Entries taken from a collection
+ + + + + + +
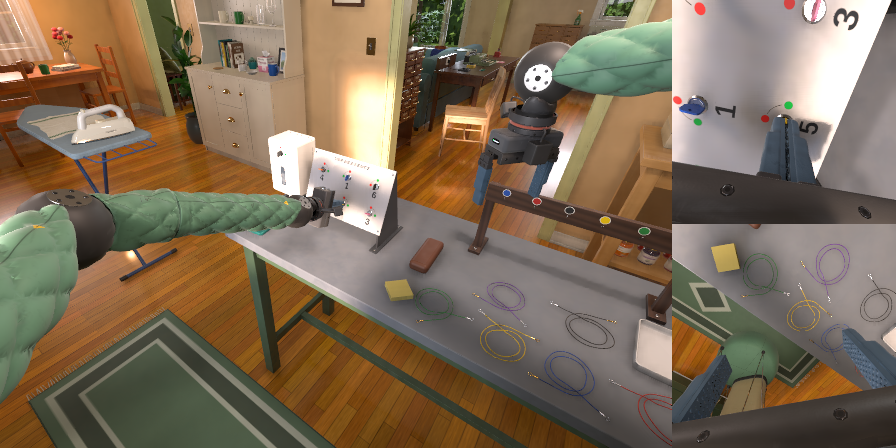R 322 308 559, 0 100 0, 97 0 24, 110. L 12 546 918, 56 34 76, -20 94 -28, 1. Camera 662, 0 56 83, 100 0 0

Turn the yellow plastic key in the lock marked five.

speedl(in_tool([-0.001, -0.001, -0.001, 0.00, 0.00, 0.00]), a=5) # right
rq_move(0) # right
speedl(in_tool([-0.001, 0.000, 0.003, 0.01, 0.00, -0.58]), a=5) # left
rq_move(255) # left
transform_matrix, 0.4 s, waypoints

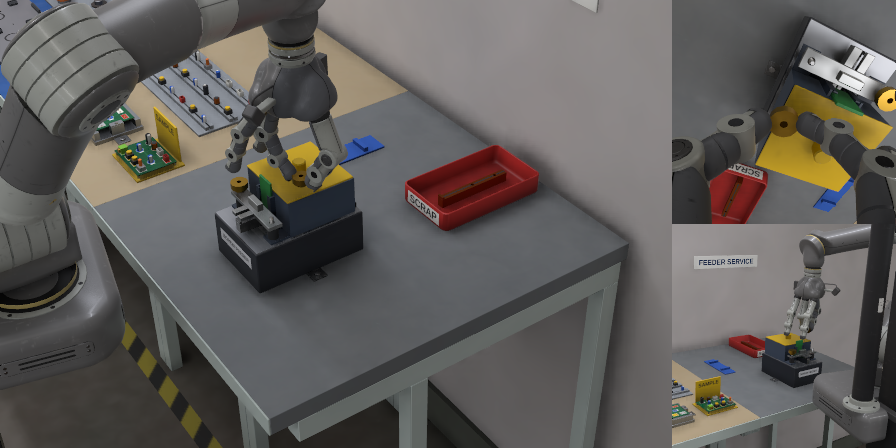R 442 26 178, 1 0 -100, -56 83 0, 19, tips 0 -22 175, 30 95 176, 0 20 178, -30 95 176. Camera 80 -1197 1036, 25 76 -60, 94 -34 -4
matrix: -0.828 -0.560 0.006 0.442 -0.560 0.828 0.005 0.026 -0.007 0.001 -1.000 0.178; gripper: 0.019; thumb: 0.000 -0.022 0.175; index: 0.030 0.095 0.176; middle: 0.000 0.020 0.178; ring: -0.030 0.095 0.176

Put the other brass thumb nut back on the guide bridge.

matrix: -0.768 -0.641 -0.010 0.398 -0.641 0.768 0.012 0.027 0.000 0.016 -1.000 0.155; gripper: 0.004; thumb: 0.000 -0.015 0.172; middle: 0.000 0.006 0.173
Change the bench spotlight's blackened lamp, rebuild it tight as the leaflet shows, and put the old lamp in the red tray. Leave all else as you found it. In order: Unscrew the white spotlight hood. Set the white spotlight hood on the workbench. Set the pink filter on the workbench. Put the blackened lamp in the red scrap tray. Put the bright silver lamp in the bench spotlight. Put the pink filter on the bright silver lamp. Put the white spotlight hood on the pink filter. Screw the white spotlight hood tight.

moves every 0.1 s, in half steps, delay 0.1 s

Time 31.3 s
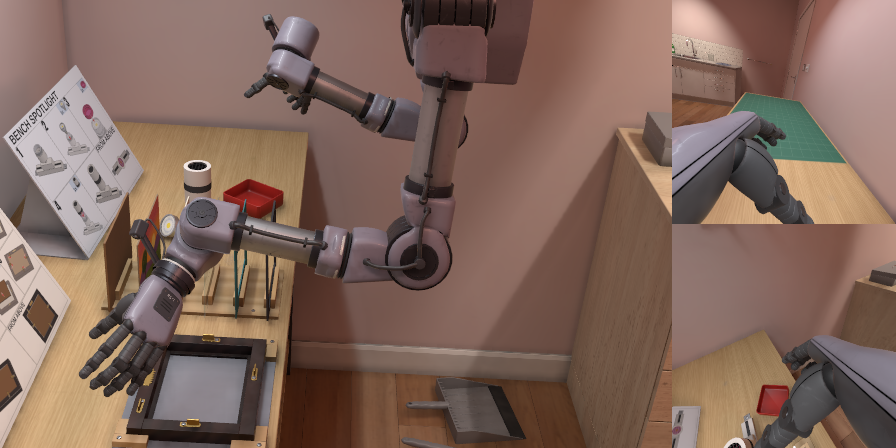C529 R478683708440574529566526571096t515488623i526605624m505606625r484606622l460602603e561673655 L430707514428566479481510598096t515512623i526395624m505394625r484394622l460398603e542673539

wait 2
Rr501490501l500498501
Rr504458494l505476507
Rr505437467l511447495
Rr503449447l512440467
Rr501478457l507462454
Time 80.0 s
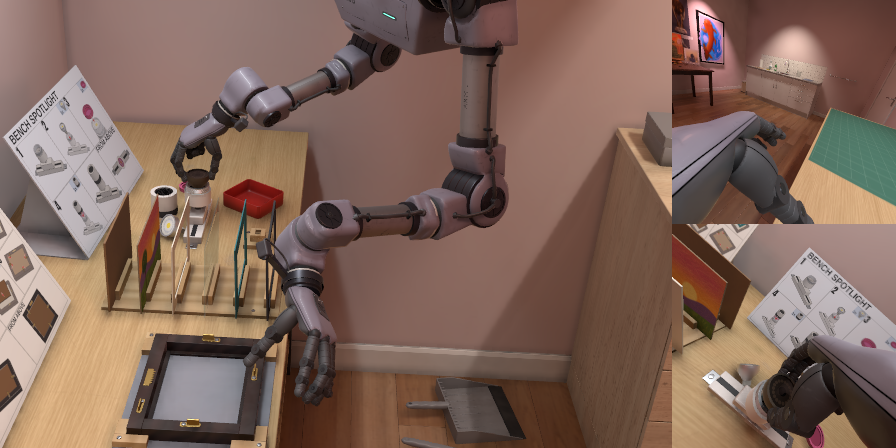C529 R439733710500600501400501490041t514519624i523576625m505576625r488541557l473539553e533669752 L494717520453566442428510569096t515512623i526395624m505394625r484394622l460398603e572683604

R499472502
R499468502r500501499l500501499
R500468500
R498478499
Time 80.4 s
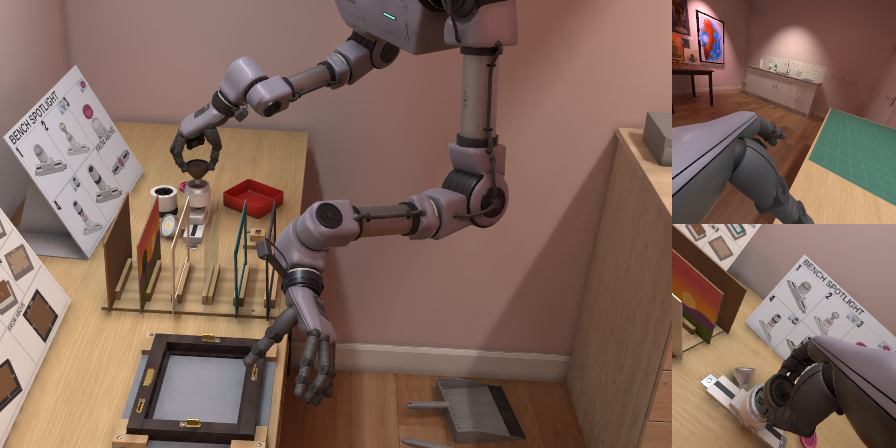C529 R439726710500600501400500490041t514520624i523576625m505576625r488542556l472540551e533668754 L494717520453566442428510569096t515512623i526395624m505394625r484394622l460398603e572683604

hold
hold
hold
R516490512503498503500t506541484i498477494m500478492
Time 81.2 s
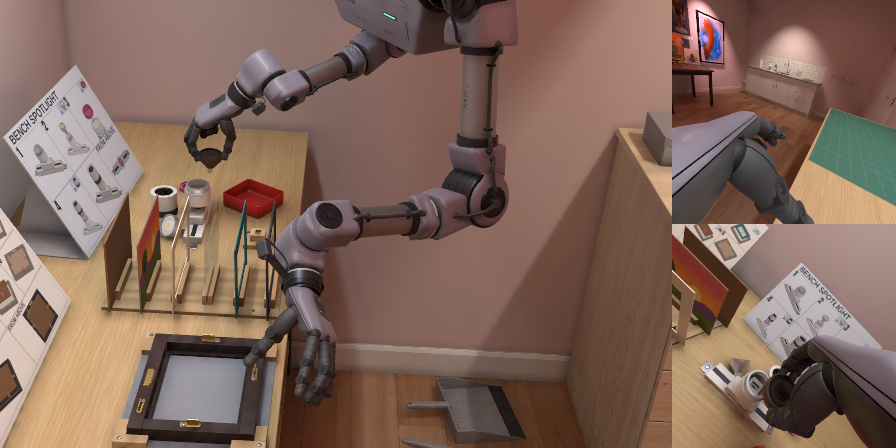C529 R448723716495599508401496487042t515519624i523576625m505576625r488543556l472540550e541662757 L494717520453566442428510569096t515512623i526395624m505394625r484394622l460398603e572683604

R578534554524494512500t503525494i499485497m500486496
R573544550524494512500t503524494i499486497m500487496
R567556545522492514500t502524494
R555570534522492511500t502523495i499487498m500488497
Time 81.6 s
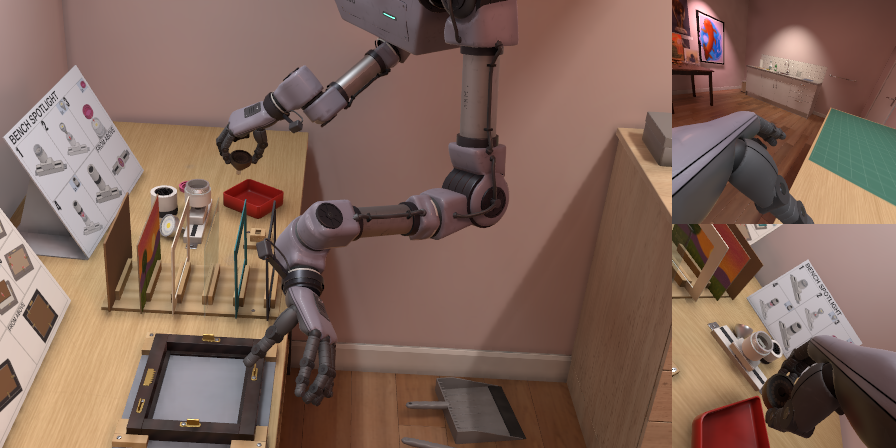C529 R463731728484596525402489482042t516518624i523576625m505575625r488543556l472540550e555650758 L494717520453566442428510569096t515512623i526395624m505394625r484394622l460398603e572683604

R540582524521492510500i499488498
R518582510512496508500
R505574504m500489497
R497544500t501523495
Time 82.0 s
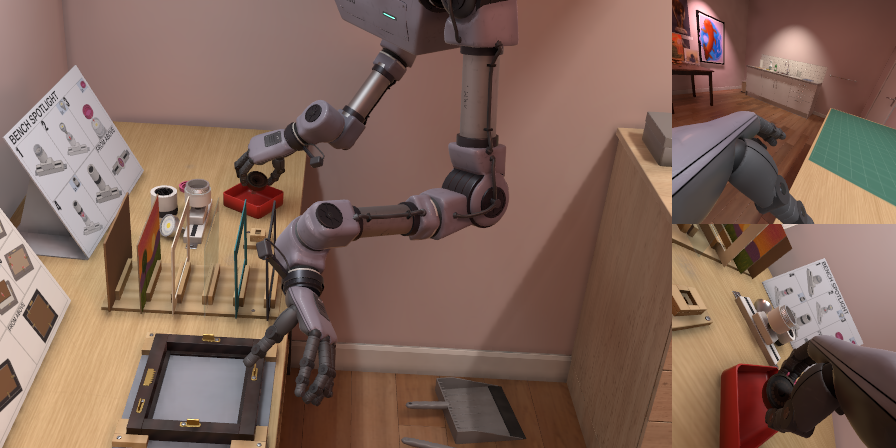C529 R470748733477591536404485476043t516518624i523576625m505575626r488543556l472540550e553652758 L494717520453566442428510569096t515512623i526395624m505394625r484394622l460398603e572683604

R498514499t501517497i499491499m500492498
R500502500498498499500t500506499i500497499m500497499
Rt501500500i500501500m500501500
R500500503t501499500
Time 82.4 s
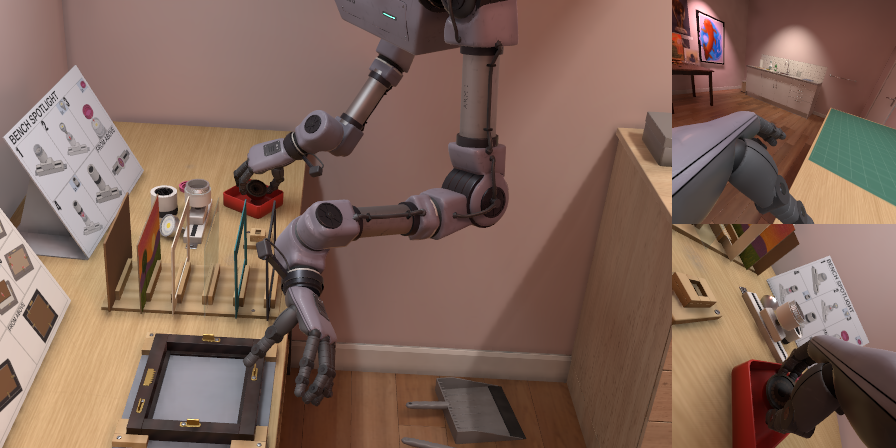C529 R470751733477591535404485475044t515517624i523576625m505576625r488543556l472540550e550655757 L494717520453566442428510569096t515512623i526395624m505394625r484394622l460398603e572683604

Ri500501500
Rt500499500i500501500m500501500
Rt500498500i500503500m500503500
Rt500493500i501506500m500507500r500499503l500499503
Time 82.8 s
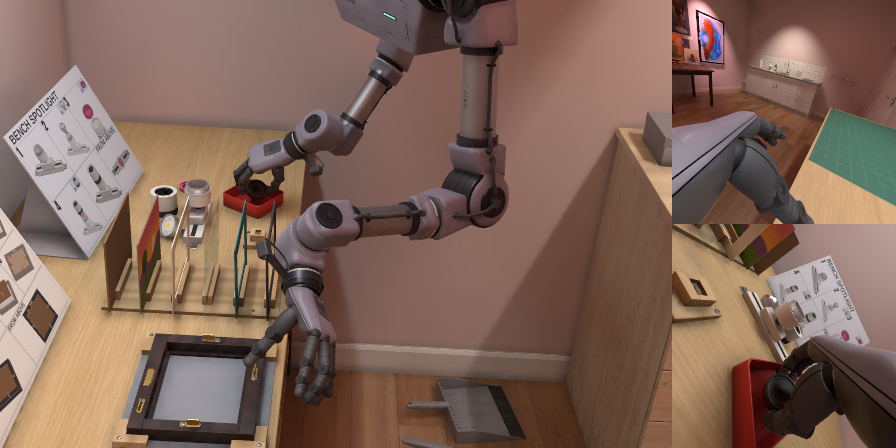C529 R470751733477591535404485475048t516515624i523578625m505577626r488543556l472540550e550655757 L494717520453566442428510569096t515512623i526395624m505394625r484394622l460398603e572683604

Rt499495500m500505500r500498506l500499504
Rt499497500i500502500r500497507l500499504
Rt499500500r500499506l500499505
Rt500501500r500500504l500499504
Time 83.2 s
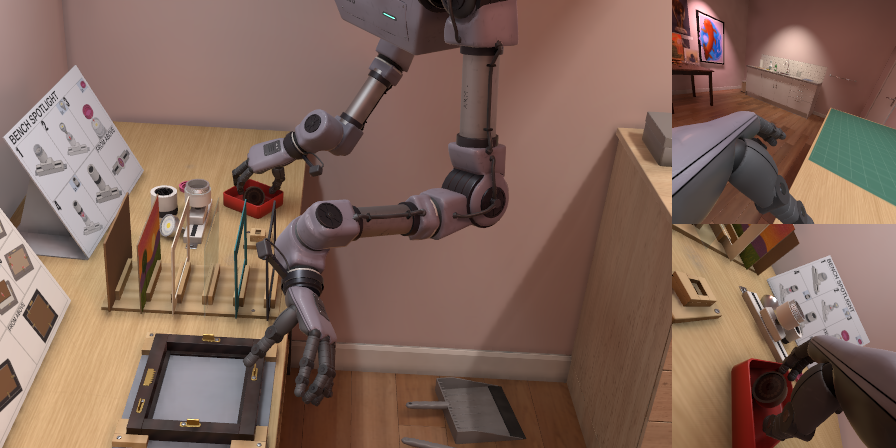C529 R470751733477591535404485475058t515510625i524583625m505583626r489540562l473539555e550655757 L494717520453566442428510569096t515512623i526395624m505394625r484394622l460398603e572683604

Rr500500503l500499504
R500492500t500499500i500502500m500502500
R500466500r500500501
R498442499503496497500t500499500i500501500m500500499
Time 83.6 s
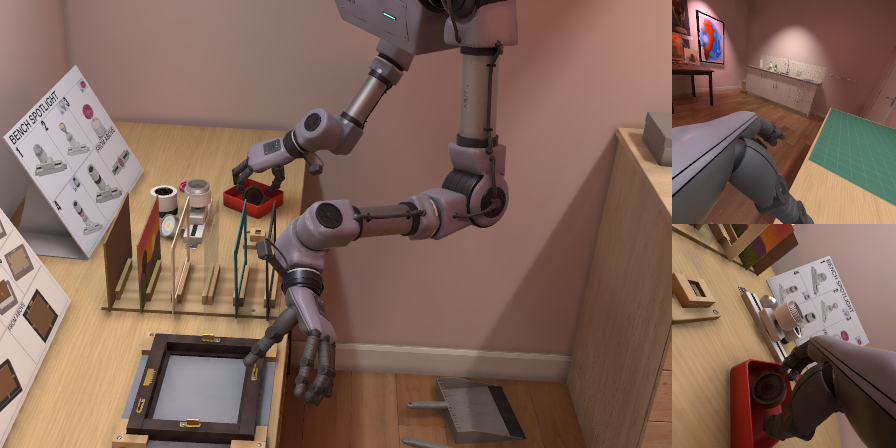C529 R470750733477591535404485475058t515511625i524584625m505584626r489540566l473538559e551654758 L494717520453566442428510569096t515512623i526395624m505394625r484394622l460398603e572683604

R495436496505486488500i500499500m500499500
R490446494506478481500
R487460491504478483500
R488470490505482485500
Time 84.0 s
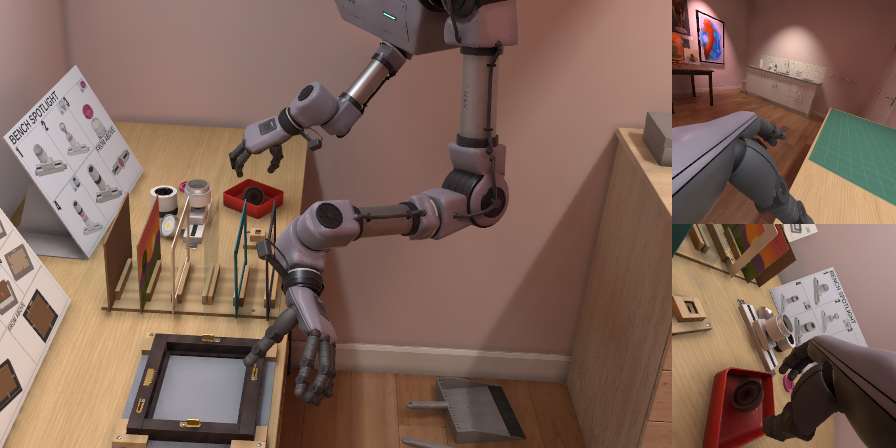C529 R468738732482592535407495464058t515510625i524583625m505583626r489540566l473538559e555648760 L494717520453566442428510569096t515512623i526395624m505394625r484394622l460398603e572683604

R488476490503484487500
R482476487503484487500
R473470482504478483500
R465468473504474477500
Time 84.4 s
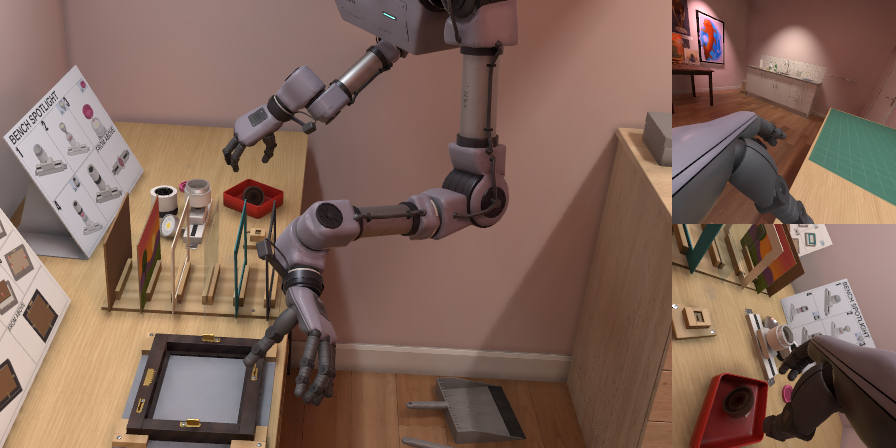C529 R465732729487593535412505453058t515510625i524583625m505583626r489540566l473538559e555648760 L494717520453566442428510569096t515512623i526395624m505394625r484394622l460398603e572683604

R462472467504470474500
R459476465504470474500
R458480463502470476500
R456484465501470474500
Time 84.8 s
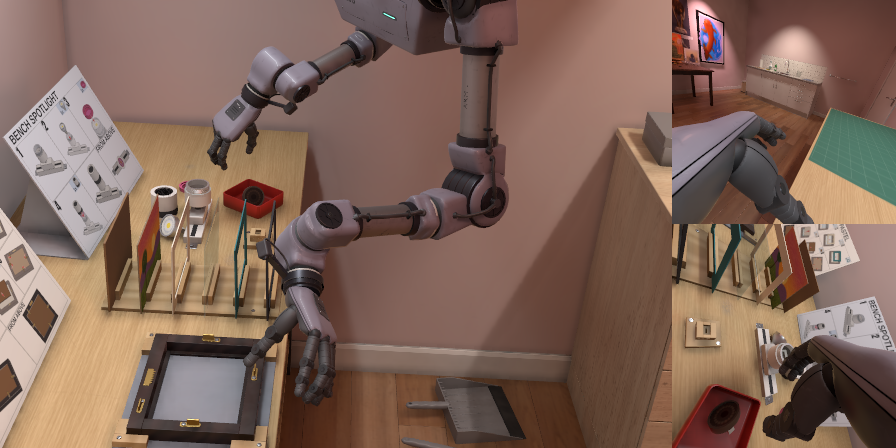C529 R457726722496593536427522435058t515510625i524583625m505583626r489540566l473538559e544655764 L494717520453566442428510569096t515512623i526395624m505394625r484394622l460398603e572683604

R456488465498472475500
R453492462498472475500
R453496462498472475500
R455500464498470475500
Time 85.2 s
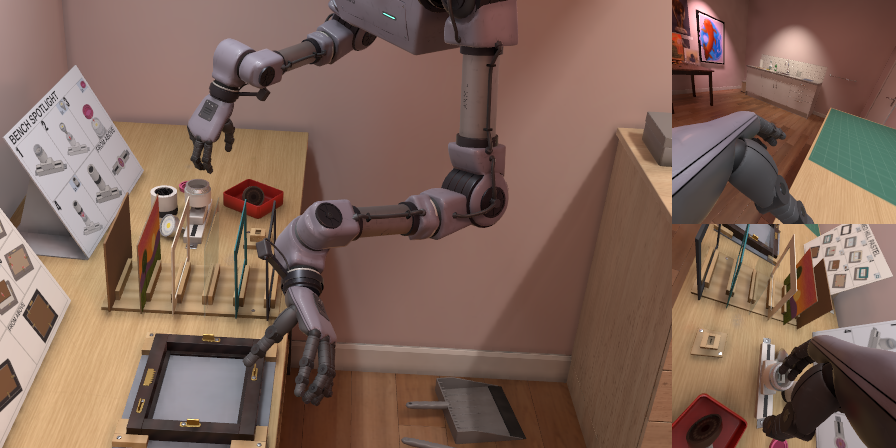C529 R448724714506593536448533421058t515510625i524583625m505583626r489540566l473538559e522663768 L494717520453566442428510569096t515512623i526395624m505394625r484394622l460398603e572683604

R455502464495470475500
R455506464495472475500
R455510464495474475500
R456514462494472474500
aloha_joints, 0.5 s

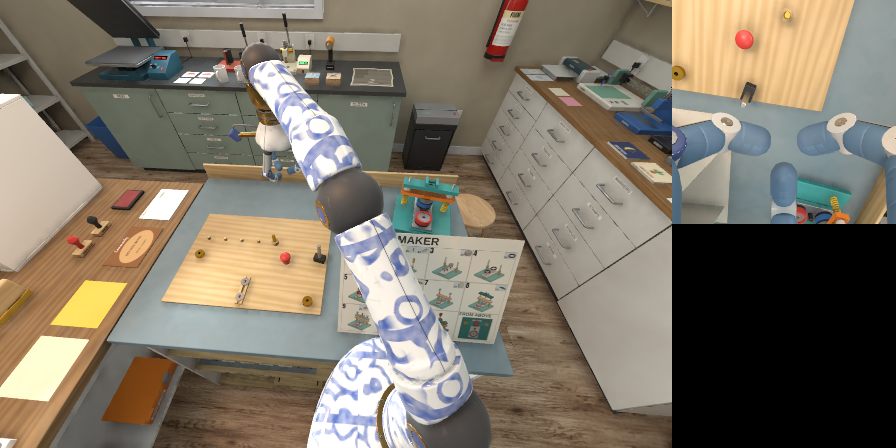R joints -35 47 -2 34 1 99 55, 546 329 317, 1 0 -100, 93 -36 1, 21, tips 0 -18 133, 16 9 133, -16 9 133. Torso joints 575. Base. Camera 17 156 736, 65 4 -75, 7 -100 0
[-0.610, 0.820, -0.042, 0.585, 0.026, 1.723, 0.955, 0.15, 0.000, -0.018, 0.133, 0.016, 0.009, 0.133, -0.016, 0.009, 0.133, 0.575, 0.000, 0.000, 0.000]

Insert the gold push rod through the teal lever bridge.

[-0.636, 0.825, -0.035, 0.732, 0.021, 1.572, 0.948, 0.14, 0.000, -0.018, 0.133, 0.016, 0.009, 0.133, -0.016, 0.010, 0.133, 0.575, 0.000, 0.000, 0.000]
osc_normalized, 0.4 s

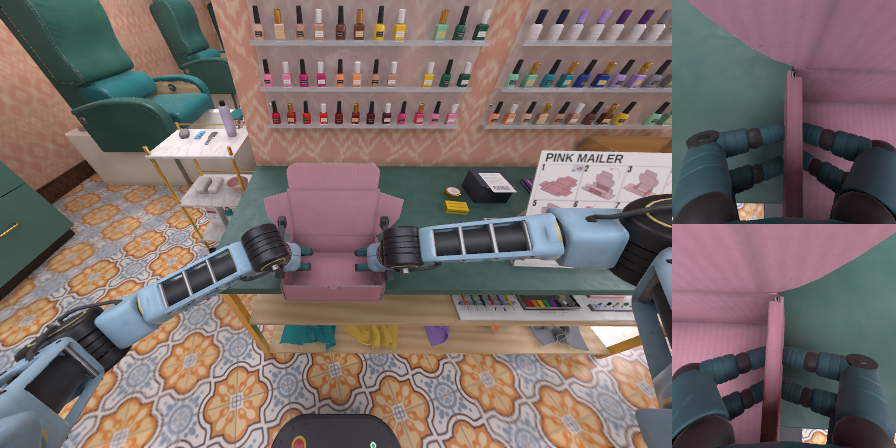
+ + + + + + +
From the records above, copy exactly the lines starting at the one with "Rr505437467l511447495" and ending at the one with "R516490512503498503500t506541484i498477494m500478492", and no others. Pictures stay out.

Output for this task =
Rr505437467l511447495
Rr503449447l512440467
Rr501478457l507462454
Time 80.0 s
C529 R439733710500600501400501490041t514519624i523576625m505576625r488541557l473539553e533669752 L494717520453566442428510569096t515512623i526395624m505394625r484394622l460398603e572683604

R499472502
R499468502r500501499l500501499
R500468500
R498478499
Time 80.4 s
C529 R439726710500600501400500490041t514520624i523576625m505576625r488542556l472540551e533668754 L494717520453566442428510569096t515512623i526395624m505394625r484394622l460398603e572683604

hold
hold
hold
R516490512503498503500t506541484i498477494m500478492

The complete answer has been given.